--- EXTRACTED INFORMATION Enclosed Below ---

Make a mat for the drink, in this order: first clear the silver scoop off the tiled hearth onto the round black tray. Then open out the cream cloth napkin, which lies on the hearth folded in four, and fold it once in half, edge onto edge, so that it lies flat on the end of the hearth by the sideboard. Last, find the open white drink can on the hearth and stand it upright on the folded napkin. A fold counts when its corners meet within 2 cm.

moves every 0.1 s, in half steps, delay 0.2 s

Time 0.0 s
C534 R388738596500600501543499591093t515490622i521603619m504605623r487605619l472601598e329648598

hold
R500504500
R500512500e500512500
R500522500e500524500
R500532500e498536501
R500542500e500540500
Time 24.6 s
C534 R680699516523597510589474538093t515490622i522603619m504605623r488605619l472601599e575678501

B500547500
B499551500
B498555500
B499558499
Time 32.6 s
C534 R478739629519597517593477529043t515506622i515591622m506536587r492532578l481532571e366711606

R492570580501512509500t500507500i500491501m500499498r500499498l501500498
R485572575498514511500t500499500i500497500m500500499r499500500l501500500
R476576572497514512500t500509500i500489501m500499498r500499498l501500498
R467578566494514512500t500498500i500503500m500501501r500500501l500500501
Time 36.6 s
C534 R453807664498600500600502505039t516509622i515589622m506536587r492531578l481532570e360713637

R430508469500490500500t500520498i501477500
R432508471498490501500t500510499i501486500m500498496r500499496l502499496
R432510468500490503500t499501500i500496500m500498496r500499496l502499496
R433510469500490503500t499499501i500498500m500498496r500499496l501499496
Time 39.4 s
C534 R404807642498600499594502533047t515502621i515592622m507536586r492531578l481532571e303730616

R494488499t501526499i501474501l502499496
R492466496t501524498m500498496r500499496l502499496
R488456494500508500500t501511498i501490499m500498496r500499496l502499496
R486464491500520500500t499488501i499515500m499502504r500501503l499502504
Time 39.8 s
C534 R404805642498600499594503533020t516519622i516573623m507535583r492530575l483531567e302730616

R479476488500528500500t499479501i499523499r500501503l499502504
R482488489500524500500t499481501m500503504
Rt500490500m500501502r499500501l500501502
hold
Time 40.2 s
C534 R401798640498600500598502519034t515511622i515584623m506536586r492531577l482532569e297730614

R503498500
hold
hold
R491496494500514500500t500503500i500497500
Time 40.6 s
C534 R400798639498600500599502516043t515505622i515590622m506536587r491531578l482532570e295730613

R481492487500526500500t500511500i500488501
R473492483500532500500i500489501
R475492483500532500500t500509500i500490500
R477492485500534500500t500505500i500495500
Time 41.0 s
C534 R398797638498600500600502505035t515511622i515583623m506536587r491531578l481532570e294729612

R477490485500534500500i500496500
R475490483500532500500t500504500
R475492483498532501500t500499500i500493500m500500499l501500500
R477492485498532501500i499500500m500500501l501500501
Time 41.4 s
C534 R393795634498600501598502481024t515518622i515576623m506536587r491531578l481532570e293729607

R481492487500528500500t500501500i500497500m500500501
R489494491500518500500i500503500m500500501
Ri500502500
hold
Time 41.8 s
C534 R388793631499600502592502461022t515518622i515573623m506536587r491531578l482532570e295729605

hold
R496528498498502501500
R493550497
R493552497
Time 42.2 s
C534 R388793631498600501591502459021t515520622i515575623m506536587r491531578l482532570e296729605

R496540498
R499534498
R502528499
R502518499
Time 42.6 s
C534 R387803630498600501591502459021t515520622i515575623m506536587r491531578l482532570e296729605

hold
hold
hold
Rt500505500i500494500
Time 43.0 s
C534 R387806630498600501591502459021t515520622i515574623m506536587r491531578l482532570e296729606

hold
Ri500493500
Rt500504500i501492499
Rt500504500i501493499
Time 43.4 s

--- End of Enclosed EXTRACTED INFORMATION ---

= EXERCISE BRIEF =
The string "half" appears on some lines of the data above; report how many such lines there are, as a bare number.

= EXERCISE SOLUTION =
2